Generative Semi-supervised Learning for Multivariate Time Series Imputation

Authors: Xiaoye Miao, Yangyang Wu, Jun Wang, Yunjun Gao, Xudong Mao, Jianwei Yin8983-8991

AAAI 2021 | Conference PDF | Archive PDF | Plain Text | LLM Run Details

Reproducibility Variable Result LLM Response
Research Type Experimental Extensive experiments on three public real-world datasets demonstrate that, SSGAN yields a more than 15% gain in performance, compared with the state-of-the-art methods.
Researcher Affiliation Academia 1 Center for Data Science, Zhejiang University, Hangzhou, China 2 College of Computer Science, Zhejiang University, Hangzhou, China 3 Information Hub, The Hong Kong University of Science and Technology, Hong Kong, China 4 Department of Artificial Intelligence, Xiamen University, Xiamen, China
Pseudocode No The paper describes the architecture and steps of SSGAN but does not present them in a structured pseudocode or algorithm block format.

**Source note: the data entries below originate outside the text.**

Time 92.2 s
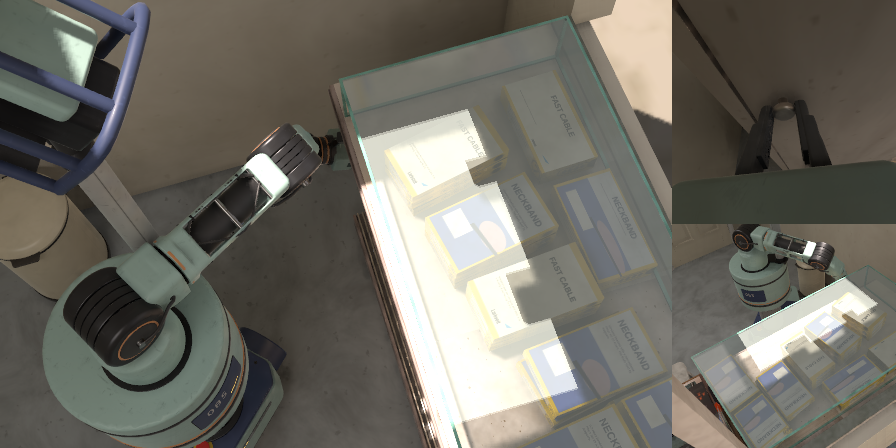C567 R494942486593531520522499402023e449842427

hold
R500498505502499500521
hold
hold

Open Source Code No The paper does not provide an explicit statement or a link to the open-source code for the SSGAN methodology.

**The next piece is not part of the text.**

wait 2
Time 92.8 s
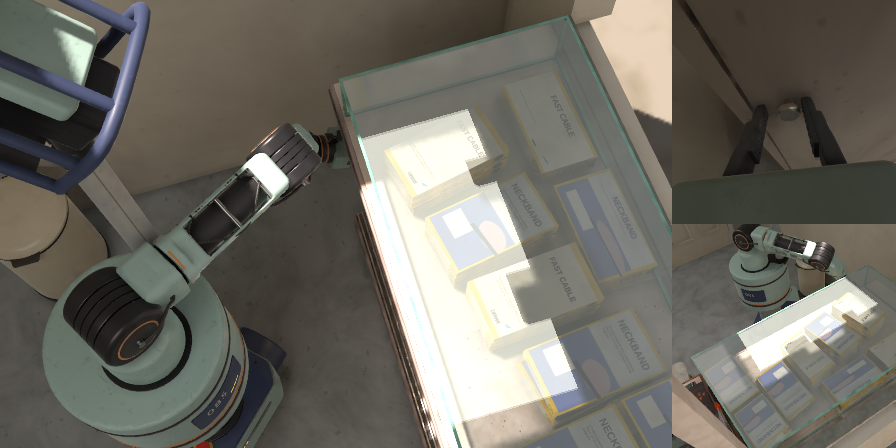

Open Datasets Yes The localization for human activity dataset1 (Activity) (Cao et al. 2018; Kaluˇza et al. 2010; Silva et al. 2012) consists of the multivariate kinematic time series recording the motion state of 5 people performing 11 kinds of activities. 1https://archive.ics.uci.edu/ml/datasets/Localization+Data+for+Person+Activity. The Physio Net Challenge 2012 dataset2 (Physio Net) (Cao et al. 2018; Che et al. 2018; Luo et al. 2018, 2019; Silva et al. 2012) contains 4,000 multivariate clinical time series with 41 measurements from intensive care unit (ICU) stays, where 554 patients died in hospital. 2https://physionet.org/content/challenge-2012/1.0.0/. The KDD CUP 2018 dataset3 (KDD) (Cao et al. 2018; Luo et al. 2018, 2019; Silva et al. 2012), a public meteorologic dataset with 13.30% missing rate, includes PM2.5 measurements from 36 monitoring stations in Beijing, which are hourly collected between 2014/05/01 to 2015/04/30. 3https://github.com/NIPS-BRITS/BRITS
Dataset Splits No The paper mentions 'We randomly choose 80% data as the training data, and the rest as the test data.' but does not specify a separate validation split or how it was handled.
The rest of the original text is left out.